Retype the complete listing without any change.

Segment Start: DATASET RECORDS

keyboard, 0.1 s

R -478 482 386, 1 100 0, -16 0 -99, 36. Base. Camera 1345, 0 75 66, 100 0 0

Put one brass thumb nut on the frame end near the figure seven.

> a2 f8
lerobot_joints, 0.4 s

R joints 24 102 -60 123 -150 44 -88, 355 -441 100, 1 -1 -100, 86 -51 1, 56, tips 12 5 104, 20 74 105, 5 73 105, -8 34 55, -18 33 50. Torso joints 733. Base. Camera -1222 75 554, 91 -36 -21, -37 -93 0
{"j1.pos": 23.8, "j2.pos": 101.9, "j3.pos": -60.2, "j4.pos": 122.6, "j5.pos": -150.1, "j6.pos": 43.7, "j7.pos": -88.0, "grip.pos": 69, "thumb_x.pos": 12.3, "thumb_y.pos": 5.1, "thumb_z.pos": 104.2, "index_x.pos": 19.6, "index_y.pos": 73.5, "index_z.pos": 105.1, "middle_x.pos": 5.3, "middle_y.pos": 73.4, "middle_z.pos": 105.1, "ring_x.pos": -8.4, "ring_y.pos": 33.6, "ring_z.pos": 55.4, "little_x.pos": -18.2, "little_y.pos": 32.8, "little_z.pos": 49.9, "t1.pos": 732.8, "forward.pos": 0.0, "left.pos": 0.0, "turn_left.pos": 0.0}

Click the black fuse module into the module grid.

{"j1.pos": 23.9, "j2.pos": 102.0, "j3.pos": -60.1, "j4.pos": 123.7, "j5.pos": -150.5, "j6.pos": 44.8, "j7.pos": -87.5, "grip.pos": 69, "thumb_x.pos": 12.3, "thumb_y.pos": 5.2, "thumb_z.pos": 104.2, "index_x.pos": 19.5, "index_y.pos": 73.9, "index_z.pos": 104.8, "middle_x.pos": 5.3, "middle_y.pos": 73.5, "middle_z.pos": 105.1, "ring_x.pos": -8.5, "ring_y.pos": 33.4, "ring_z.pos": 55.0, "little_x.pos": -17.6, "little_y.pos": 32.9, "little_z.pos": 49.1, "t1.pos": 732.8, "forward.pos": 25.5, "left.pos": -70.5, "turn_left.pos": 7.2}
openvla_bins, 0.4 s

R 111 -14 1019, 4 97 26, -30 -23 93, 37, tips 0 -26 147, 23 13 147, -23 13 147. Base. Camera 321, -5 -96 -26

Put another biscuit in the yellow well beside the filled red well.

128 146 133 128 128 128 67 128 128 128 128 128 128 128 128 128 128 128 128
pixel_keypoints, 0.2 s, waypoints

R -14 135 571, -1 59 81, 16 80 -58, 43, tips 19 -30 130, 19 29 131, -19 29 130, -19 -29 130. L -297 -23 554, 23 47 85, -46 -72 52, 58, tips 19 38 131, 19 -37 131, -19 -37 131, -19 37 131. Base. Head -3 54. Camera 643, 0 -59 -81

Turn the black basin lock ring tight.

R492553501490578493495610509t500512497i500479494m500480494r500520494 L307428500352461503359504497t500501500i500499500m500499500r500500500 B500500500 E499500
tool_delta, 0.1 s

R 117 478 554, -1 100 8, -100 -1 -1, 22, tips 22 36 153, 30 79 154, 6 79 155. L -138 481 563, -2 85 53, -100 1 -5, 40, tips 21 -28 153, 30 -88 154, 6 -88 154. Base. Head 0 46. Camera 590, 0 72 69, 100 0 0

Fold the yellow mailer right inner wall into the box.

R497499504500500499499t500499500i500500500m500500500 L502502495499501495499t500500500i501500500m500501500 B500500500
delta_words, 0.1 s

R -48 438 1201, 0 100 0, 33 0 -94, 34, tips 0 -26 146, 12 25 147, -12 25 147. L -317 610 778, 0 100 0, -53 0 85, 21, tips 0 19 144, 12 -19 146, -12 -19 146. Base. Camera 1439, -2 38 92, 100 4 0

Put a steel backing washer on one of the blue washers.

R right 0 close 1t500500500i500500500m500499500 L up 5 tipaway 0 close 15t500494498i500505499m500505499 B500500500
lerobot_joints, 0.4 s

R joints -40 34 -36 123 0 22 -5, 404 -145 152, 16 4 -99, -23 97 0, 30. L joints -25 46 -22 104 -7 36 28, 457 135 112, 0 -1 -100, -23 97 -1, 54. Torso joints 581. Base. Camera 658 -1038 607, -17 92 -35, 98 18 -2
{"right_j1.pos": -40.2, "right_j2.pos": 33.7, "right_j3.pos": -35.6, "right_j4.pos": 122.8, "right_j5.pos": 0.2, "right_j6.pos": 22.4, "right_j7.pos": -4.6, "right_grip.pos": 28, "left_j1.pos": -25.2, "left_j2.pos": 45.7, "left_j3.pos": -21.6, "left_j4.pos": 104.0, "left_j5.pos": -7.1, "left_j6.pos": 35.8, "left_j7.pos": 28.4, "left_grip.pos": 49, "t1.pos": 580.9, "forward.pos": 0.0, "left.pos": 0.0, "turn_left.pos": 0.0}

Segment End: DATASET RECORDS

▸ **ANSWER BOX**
keyboard, 0.1 s

R -478 482 386, 1 100 0, -16 0 -99, 36. Base. Camera 1345, 0 75 66, 100 0 0

Put one brass thumb nut on the frame end near the figure seven.

> a2 f8
lerobot_joints, 0.4 s

R joints 24 102 -60 123 -150 44 -88, 355 -441 100, 1 -1 -100, 86 -51 1, 56, tips 12 5 104, 20 74 105, 5 73 105, -8 34 55, -18 33 50. Torso joints 733. Base. Camera -1222 75 554, 91 -36 -21, -37 -93 0
{"j1.pos": 23.8, "j2.pos": 101.9, "j3.pos": -60.2, "j4.pos": 122.6, "j5.pos": -150.1, "j6.pos": 43.7, "j7.pos": -88.0, "grip.pos": 69, "thumb_x.pos": 12.3, "thumb_y.pos": 5.1, "thumb_z.pos": 104.2, "index_x.pos": 19.6, "index_y.pos": 73.5, "index_z.pos": 105.1, "middle_x.pos": 5.3, "middle_y.pos": 73.4, "middle_z.pos": 105.1, "ring_x.pos": -8.4, "ring_y.pos": 33.6, "ring_z.pos": 55.4, "little_x.pos": -18.2, "little_y.pos": 32.8, "little_z.pos": 49.9, "t1.pos": 732.8, "forward.pos": 0.0, "left.pos": 0.0, "turn_left.pos": 0.0}

Click the black fuse module into the module grid.

{"j1.pos": 23.9, "j2.pos": 102.0, "j3.pos": -60.1, "j4.pos": 123.7, "j5.pos": -150.5, "j6.pos": 44.8, "j7.pos": -87.5, "grip.pos": 69, "thumb_x.pos": 12.3, "thumb_y.pos": 5.2, "thumb_z.pos": 104.2, "index_x.pos": 19.5, "index_y.pos": 73.9, "index_z.pos": 104.8, "middle_x.pos": 5.3, "middle_y.pos": 73.5, "middle_z.pos": 105.1, "ring_x.pos": -8.5, "ring_y.pos": 33.4, "ring_z.pos": 55.0, "little_x.pos": -17.6, "little_y.pos": 32.9, "little_z.pos": 49.1, "t1.pos": 732.8, "forward.pos": 25.5, "left.pos": -70.5, "turn_left.pos": 7.2}
openvla_bins, 0.4 s

R 111 -14 1019, 4 97 26, -30 -23 93, 37, tips 0 -26 147, 23 13 147, -23 13 147. Base. Camera 321, -5 -96 -26

Put another biscuit in the yellow well beside the filled red well.

128 146 133 128 128 128 67 128 128 128 128 128 128 128 128 128 128 128 128
pixel_keypoints, 0.2 s, waypoints

R -14 135 571, -1 59 81, 16 80 -58, 43, tips 19 -30 130, 19 29 131, -19 29 130, -19 -29 130. L -297 -23 554, 23 47 85, -46 -72 52, 58, tips 19 38 131, 19 -37 131, -19 -37 131, -19 37 131. Base. Head -3 54. Camera 643, 0 -59 -81

Turn the black basin lock ring tight.

R492553501490578493495610509t500512497i500479494m500480494r500520494 L307428500352461503359504497t500501500i500499500m500499500r500500500 B500500500 E499500
tool_delta, 0.1 s

R 117 478 554, -1 100 8, -100 -1 -1, 22, tips 22 36 153, 30 79 154, 6 79 155. L -138 481 563, -2 85 53, -100 1 -5, 40, tips 21 -28 153, 30 -88 154, 6 -88 154. Base. Head 0 46. Camera 590, 0 72 69, 100 0 0

Fold the yellow mailer right inner wall into the box.

R497499504500500499499t500499500i500500500m500500500 L502502495499501495499t500500500i501500500m500501500 B500500500
delta_words, 0.1 s

R -48 438 1201, 0 100 0, 33 0 -94, 34, tips 0 -26 146, 12 25 147, -12 25 147. L -317 610 778, 0 100 0, -53 0 85, 21, tips 0 19 144, 12 -19 146, -12 -19 146. Base. Camera 1439, -2 38 92, 100 4 0

Put a steel backing washer on one of the blue washers.

R right 0 close 1t500500500i500500500m500499500 L up 5 tipaway 0 close 15t500494498i500505499m500505499 B500500500
lerobot_joints, 0.4 s

R joints -40 34 -36 123 0 22 -5, 404 -145 152, 16 4 -99, -23 97 0, 30. L joints -25 46 -22 104 -7 36 28, 457 135 112, 0 -1 -100, -23 97 -1, 54. Torso joints 581. Base. Camera 658 -1038 607, -17 92 -35, 98 18 -2
{"right_j1.pos": -40.2, "right_j2.pos": 33.7, "right_j3.pos": -35.6, "right_j4.pos": 122.8, "right_j5.pos": 0.2, "right_j6.pos": 22.4, "right_j7.pos": -4.6, "right_grip.pos": 28, "left_j1.pos": -25.2, "left_j2.pos": 45.7, "left_j3.pos": -21.6, "left_j4.pos": 104.0, "left_j5.pos": -7.1, "left_j6.pos": 35.8, "left_j7.pos": 28.4, "left_grip.pos": 49, "t1.pos": 580.9, "forward.pos": 0.0, "left.pos": 0.0, "turn_left.pos": 0.0}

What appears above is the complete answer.